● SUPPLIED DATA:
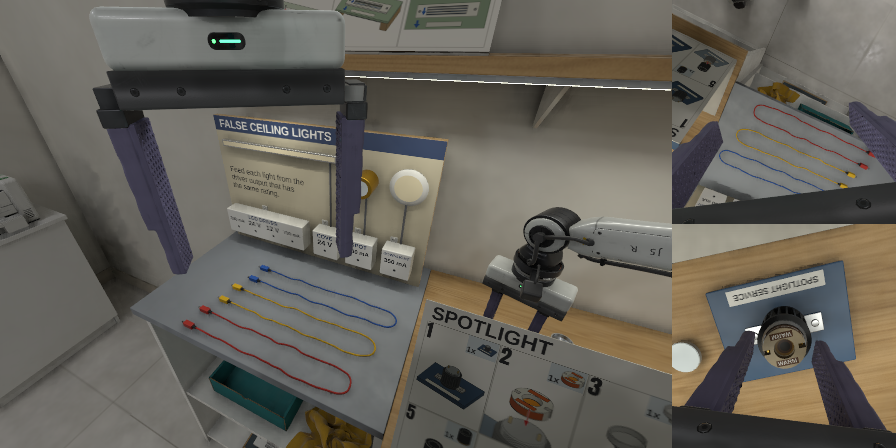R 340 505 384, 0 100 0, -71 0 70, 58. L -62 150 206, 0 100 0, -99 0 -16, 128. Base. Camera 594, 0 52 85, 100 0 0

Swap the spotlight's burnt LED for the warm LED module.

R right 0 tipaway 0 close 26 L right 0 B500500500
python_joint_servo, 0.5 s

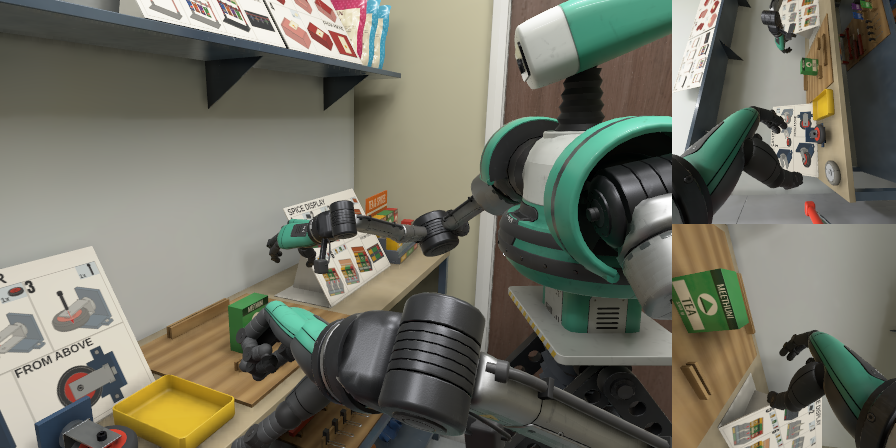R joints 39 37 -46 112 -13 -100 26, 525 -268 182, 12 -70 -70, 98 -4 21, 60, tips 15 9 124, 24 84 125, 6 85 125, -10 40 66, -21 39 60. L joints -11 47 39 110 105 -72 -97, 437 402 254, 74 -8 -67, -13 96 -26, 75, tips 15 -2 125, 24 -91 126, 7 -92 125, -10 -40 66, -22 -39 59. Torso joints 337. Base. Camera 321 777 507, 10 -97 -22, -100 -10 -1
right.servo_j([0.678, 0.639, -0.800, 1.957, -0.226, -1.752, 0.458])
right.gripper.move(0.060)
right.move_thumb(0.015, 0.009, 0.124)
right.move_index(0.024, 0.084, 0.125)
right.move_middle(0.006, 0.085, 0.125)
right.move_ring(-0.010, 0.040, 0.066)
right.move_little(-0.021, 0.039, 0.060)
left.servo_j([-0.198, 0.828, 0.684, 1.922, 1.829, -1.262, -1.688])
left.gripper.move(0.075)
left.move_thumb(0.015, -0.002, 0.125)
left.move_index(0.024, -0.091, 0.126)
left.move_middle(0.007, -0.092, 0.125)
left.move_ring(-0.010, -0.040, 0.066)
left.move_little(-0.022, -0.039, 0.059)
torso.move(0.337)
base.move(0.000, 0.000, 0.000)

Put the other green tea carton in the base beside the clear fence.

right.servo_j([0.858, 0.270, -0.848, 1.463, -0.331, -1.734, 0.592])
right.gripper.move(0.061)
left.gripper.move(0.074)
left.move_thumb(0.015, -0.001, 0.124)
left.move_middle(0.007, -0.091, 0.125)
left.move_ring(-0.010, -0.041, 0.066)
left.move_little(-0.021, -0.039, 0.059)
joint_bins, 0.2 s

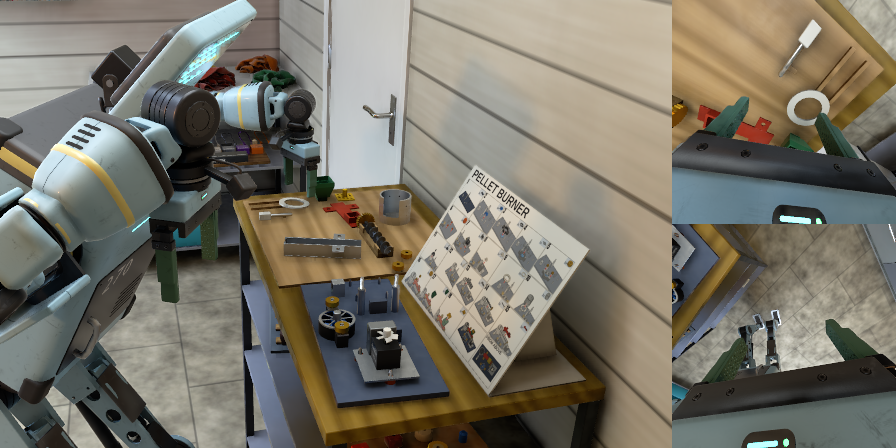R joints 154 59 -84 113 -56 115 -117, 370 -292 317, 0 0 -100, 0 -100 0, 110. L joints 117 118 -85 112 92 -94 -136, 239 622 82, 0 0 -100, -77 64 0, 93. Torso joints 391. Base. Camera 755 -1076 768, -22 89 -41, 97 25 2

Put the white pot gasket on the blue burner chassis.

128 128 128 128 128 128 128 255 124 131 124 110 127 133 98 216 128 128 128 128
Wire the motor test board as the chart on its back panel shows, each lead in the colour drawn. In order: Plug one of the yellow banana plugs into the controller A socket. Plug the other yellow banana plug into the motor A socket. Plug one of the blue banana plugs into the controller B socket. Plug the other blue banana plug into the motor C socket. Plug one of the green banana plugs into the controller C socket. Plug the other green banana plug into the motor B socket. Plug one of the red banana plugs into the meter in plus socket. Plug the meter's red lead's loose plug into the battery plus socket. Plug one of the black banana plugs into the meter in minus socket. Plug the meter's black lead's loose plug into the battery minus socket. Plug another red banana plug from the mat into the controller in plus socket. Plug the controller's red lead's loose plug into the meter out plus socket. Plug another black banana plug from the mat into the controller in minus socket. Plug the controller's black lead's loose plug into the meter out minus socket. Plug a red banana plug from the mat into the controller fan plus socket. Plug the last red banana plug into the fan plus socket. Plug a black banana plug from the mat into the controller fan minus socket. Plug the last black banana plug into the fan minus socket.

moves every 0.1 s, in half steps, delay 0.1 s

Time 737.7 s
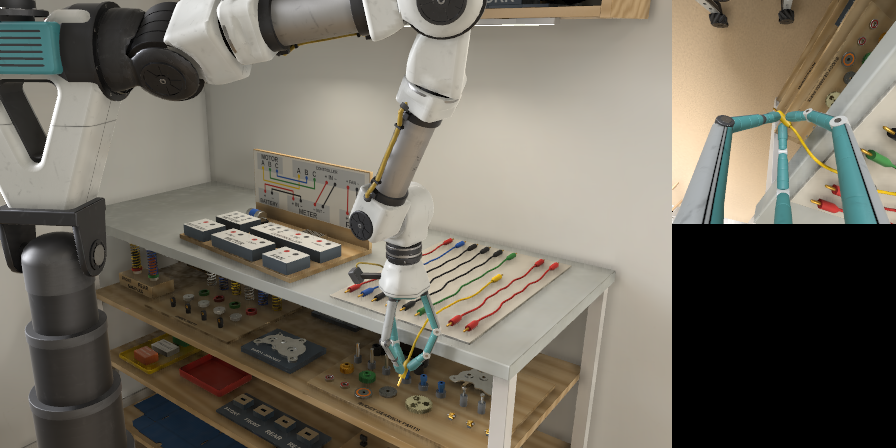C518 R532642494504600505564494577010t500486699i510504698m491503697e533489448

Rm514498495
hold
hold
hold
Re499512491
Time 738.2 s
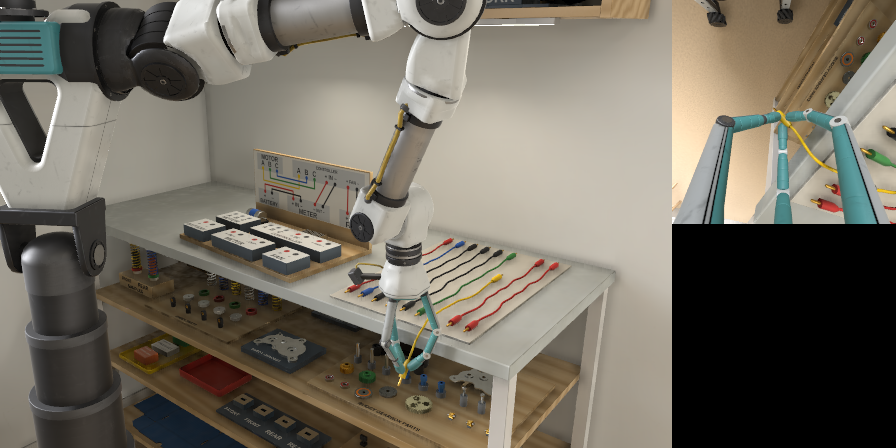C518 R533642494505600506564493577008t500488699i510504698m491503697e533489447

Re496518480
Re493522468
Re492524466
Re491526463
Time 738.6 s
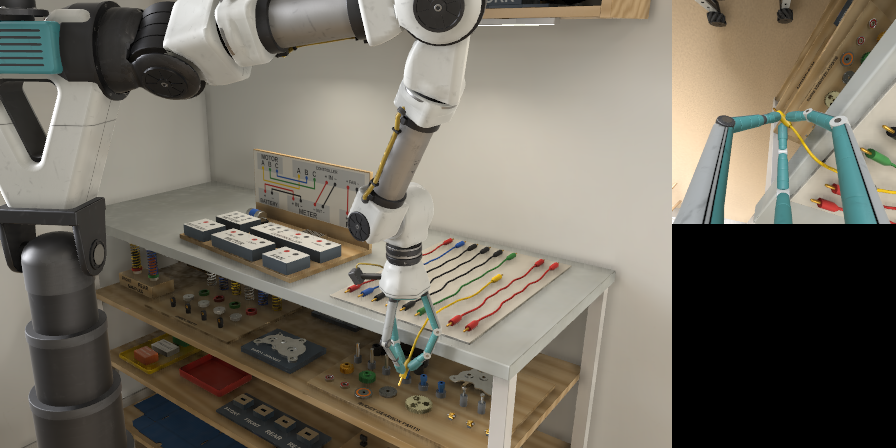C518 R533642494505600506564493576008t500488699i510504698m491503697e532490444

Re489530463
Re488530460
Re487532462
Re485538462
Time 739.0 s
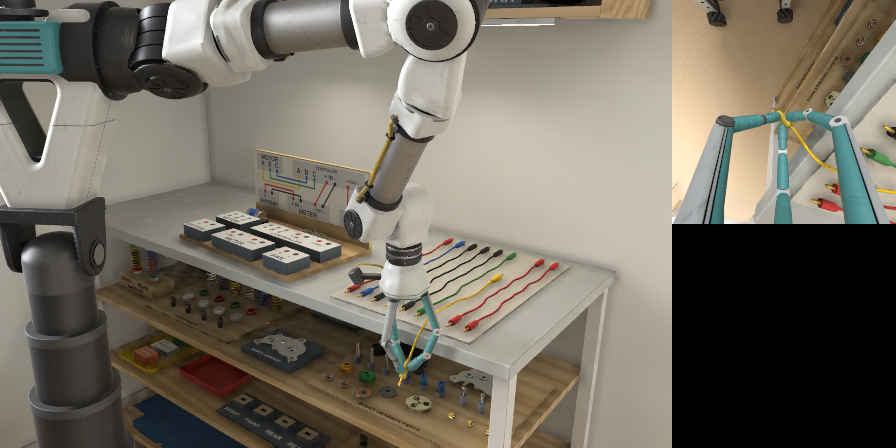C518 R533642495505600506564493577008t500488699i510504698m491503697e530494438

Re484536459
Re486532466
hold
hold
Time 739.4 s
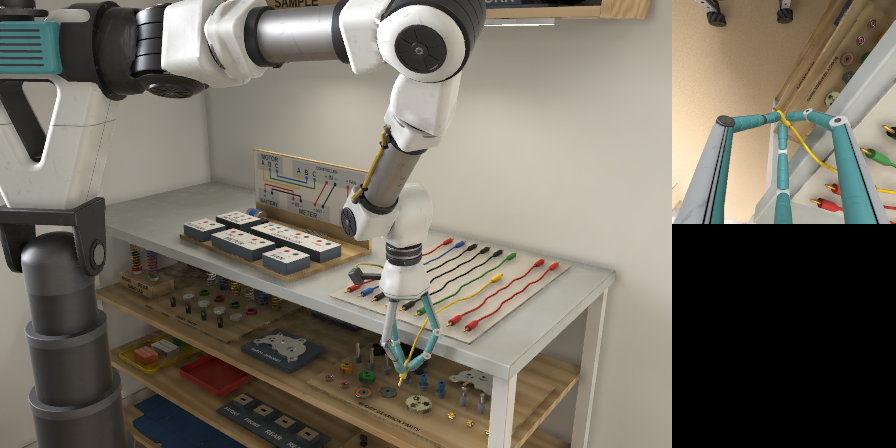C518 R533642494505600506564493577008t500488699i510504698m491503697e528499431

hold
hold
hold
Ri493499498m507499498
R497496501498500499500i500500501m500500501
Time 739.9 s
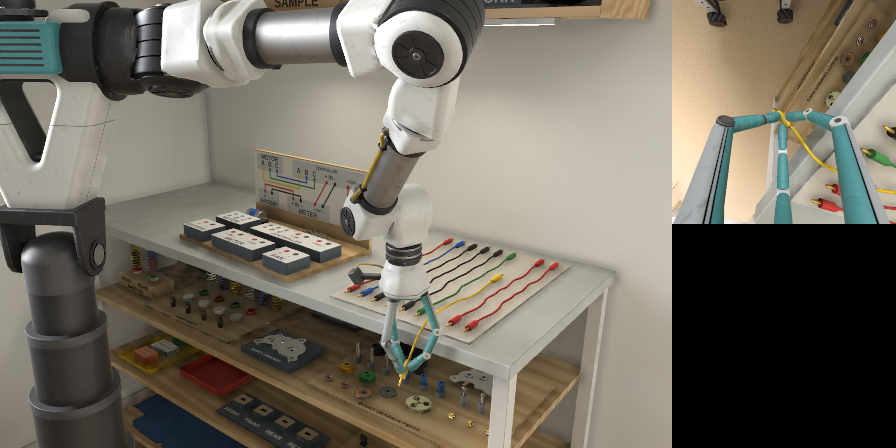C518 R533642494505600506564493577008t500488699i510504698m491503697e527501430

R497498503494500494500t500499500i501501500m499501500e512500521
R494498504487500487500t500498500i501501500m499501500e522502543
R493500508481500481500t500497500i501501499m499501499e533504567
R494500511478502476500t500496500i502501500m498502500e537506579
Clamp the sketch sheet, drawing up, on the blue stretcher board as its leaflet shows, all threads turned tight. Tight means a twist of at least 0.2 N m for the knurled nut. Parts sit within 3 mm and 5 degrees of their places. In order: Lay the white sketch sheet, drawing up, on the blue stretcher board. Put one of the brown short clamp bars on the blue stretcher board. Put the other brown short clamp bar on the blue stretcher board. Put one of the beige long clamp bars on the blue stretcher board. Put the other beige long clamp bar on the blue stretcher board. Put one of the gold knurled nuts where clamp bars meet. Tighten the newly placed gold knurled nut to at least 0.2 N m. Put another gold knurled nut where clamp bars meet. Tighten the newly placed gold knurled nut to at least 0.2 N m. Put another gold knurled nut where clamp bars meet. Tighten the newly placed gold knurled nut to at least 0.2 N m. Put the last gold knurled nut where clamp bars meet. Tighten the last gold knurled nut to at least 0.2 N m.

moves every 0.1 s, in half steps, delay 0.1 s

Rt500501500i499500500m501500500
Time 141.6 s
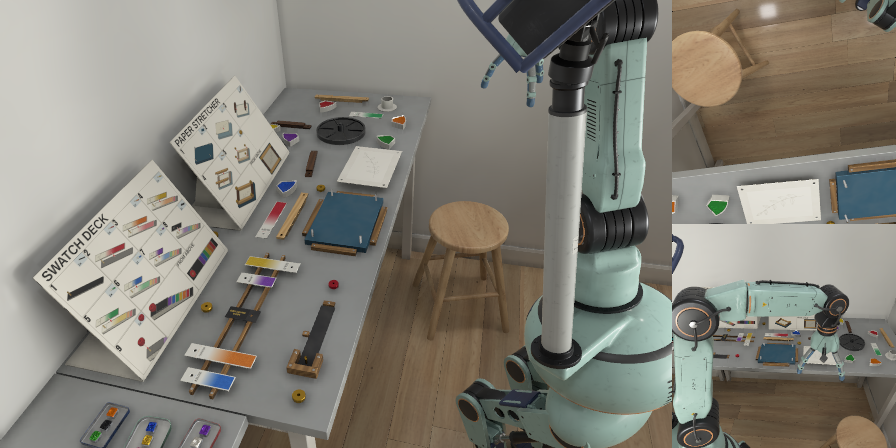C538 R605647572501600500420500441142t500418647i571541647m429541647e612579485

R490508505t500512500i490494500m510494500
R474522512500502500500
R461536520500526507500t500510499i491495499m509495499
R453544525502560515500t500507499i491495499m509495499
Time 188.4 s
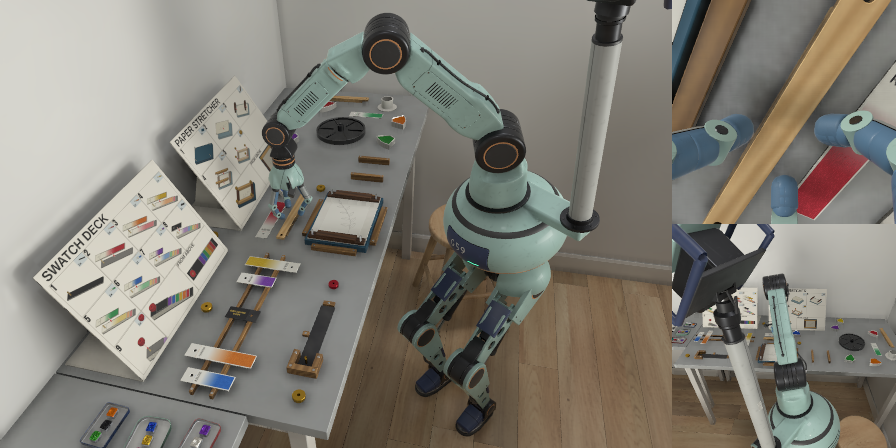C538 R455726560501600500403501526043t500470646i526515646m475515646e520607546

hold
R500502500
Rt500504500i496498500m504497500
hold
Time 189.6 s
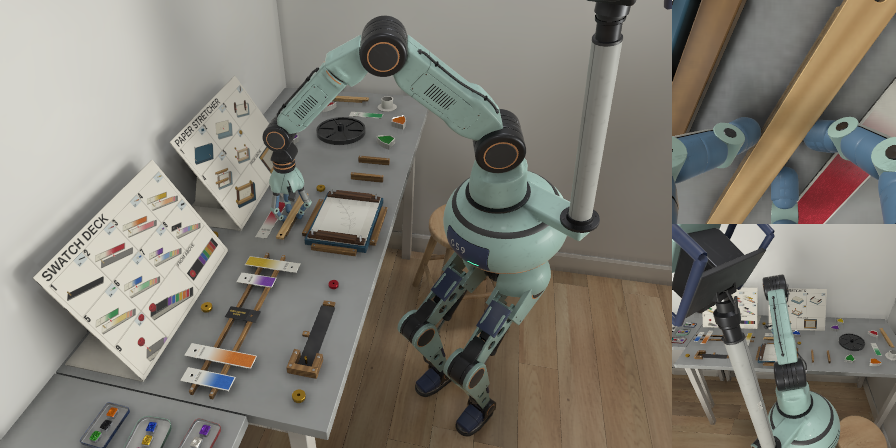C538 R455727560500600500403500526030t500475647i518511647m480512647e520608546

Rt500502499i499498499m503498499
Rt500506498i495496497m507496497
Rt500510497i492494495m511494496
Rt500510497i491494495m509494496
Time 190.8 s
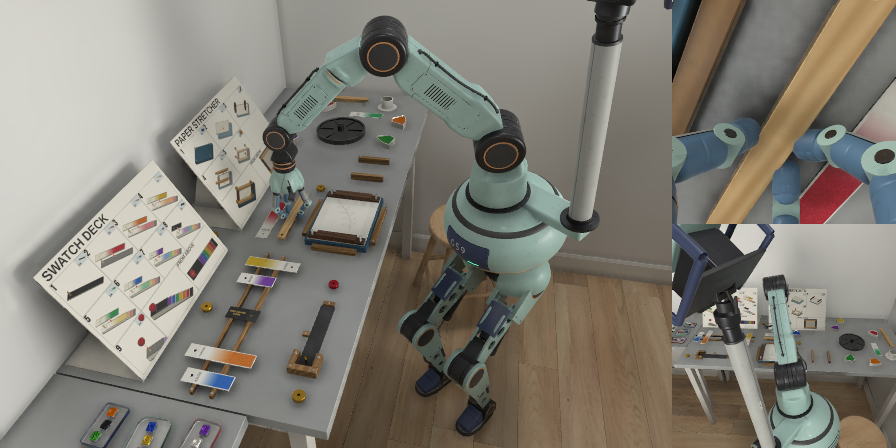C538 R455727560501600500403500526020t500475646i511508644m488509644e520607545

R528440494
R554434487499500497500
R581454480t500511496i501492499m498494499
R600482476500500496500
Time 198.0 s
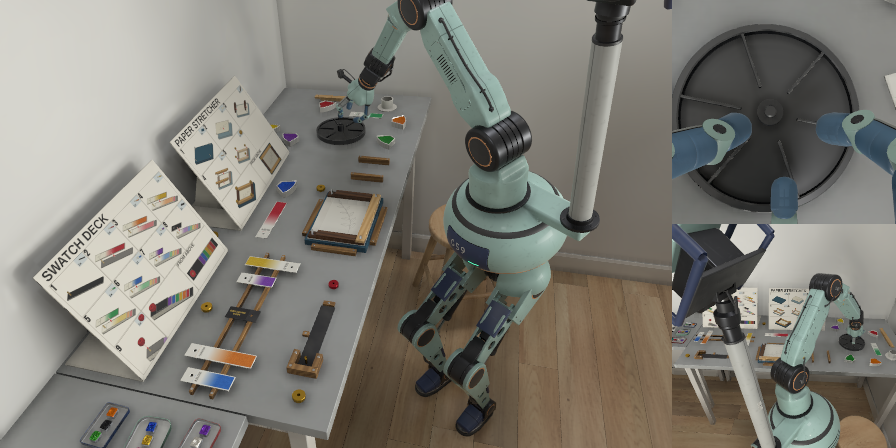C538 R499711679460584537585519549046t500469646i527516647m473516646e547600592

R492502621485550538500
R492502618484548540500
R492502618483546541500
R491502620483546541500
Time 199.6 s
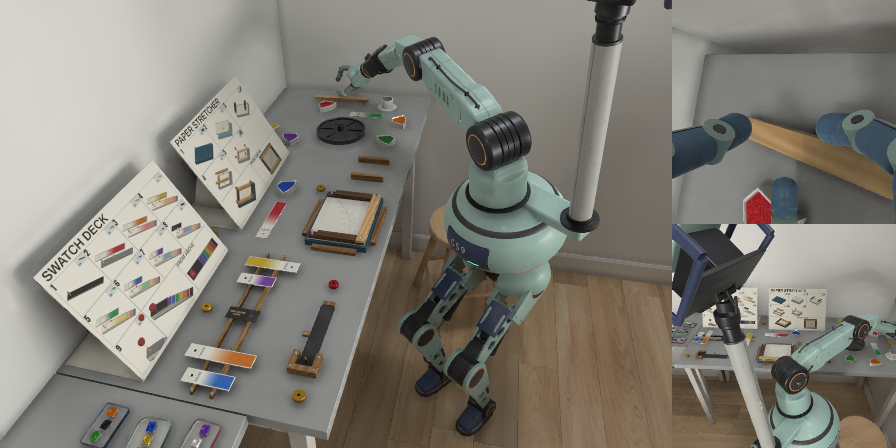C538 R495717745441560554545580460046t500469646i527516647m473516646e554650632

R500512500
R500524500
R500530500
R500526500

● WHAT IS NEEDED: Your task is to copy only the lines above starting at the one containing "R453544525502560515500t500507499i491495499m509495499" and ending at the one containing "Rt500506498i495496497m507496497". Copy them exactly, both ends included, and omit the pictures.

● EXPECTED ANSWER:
R453544525502560515500t500507499i491495499m509495499
Time 188.4 s
C538 R455726560501600500403501526043t500470646i526515646m475515646e520607546

hold
R500502500
Rt500504500i496498500m504497500
hold
Time 189.6 s
C538 R455727560500600500403500526030t500475647i518511647m480512647e520608546

Rt500502499i499498499m503498499
Rt500506498i495496497m507496497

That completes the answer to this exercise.